Accept-Datetime

Web archives store snapshots of pages over time, and retrieving a specific snapshot requires datetime negotiation. The Accept-Datetime request header asks the server for a historical version of a resource captured at or near a specific date and time.

Usage

The Accept-Datetime header is part of the Memento protocol, a framework for accessing past versions of web resources. When a client sends this header with a date value, the server looks for an archived snapshot (called a Memento) closest to the requested date.

The Memento protocol defines several roles. An original resource (the live page) is hosted on a regular server. A TimeGate is an endpoint accepting datetime negotiation and redirecting to the best-matching Memento. A TimeMap lists all available Mementos for a given resource.

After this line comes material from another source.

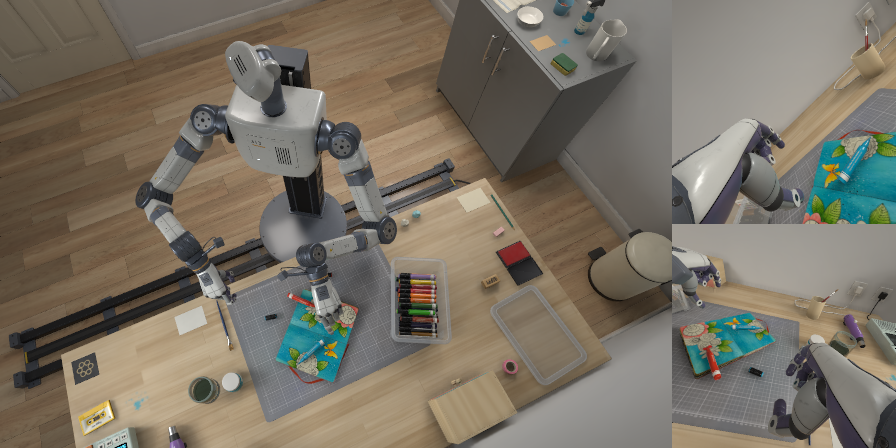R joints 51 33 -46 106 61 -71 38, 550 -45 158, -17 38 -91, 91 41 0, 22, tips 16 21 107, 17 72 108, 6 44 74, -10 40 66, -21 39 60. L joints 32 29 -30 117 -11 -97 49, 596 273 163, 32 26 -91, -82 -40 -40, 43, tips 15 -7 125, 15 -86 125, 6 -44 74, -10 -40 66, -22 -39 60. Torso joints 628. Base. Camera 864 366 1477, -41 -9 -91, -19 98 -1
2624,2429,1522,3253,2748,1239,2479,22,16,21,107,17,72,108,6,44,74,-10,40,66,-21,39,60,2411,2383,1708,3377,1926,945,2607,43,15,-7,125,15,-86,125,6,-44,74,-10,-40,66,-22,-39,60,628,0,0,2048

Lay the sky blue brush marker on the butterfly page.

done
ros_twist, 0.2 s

After processing the request, the server includes a Memento-Datetime response header indicating the exact capture date of the returned snapshot. The response status is typically 200 OK when served directly, or 302 Found when a TimeGate redirects to the archived copy.

The date format follows the standard HTTP date syntax. Precision depends on the archive: some services store daily snapshots, others capture pages multiple times per day.

Values

HTTP-date

An IMF-fixdate timestamp specifying the preferred point in time. The format follows Day, DD Mon YYYY HH:MM:SS GMT.

Example

A client requesting a snapshot of a resource from January 2015. The date follows the required IMF-fixdate format with a GMT timezone.

Accept-Datetime: Thu, 15 Jan 2015 00:00:00 GMT

A full request to a TimeGate, asking for the version of a page archived closest to July 2020.

GET /timegate/https://example.re/ HTTP/1.1
Host: web.archive.org
Accept-Datetime: Wed, 01 Jul 2020 12:00:00 GMT

The server responds with the closest available Memento and includes the actual capture date.

HTTP/1.1 302 Found
Location: /web/20200702/https://example.re/
Memento-Datetime: Thu, 02 Jul 2020 03:14:22 GMT
Vary: Accept-Datetime

Note

The returned snapshot does not always match the exact requested date. Web archives select the closest available capture based on retention policies and crawl frequency.